About two years ago a team of researchers took a closer look at all the studies done on anti-depressants. It required some serious digging because the drug companies had not published more than half the studies with negative results. Not surprisingly, they had published 37 out of the 38 studies with positive results while burying the negative studies.
This is a stunning finding since scientific research is based on an ethical code of objectivity. In order to insure that results are unbiased there are rigorous guidelines as to how a research study should be conducted. However it is not legally required that a drug company publish all their results. We might want to remember this the next time Big Pharma tries to convince us to buy their products.
So the drug companies didn’t publish the majority of their negative studies and guess what? Anti-depressants were presumed to be effective. What researchers found when they looked at all the studies, some of which they obtained through the Freedom of Information Act, is that antidepressants were only about 10 percent better than placebo, and mostly with severely depressed patients. These results were pretty much ignored by physicians as over the next year about 30 million prescriptions worth about 10 billion dollars were administered.

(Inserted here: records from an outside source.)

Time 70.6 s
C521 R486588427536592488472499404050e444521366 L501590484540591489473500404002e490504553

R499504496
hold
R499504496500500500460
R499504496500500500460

Last month the Journal of the American Medical Association published a follow up study and again confirmed that anti-depressants were no better than placebo for the greater majority of patients. They were effective for only the severely depressed. Many people have a hard time believing this research but it is not that surprising. On the clinical level it has been known for a long time that anti-depressants get about 50 percent of patients about 50 percent better.

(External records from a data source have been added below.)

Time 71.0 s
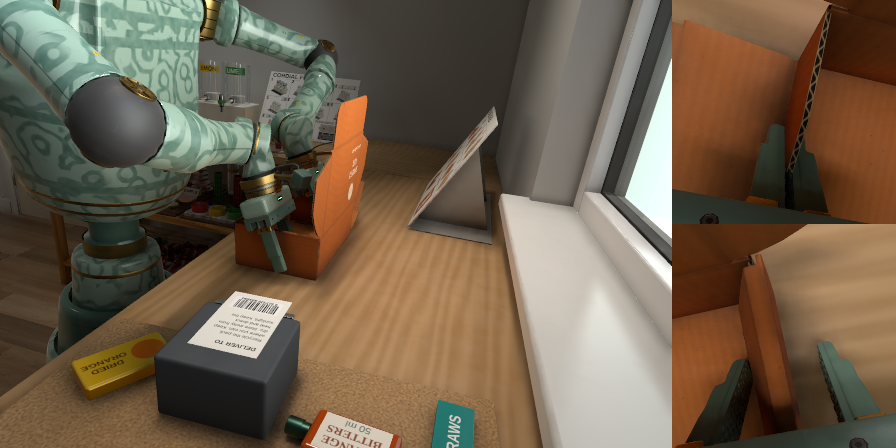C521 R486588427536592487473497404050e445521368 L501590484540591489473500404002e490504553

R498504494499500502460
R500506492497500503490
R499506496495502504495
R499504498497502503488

Anti-depressants are presumed to increase neurotransmitter levels. However this is not true. They merely “recycle more efficiently” pre-existing neurotransmitter levels. This explains why a number of patients initially feel better, but then relapse. They may be switched to another anti-depressant which helps for a period of time, but then stops again. Often the patient tries to get off the antidepressant and feel worse than when they started. That is because their body has even less neurotransmitters now then at the onset of depression. The problem is that these drugs don’t feed the body what it needs to make more neurotransmitters, which leads to depletion.
Natural medicine is based on the premise that when the body is given the ingredients it needs, through food and natural supplements, it will produce health. In the case of depression the body needs the raw materials to produce neurotransmitter, which includes amino acids, vitamins, and mineral cofactors. This has been shown to be effective and seem to be a better approach for those who find their antidepressant is not working.
The other important part of this study is not to underestimate the power of the “placebo” effect. Placebo is Latin for “I please you”. It means that an inert substance was shown to treat depression. The placebo effect however is real. Patients weren’t depressed anymore, which is what they wanted, even though they weren’t given anything other than the information that they would get better. This might be shown to be one more corollary of natural healing. When people are fed positive expectations with positive, caring experiences, the body will also produce health. My suspicion is if the drug companies could patent love and caring that there would be a whole lot more research into the effectiveness of the “placebo” effect.
There are several caveats. Even by these rigorous studies it seems that antidepressants are appropriate for severe depression, which affects about 2 million people. This article does not mean everyone should stop their antidepressants. First is because the drug might actually be working for you and second is because suddenly stopping an antidepressant can leave you worse off than when you started the drug. Stopping an antidepressant should only be done under the supervision of the physician who prescribed it.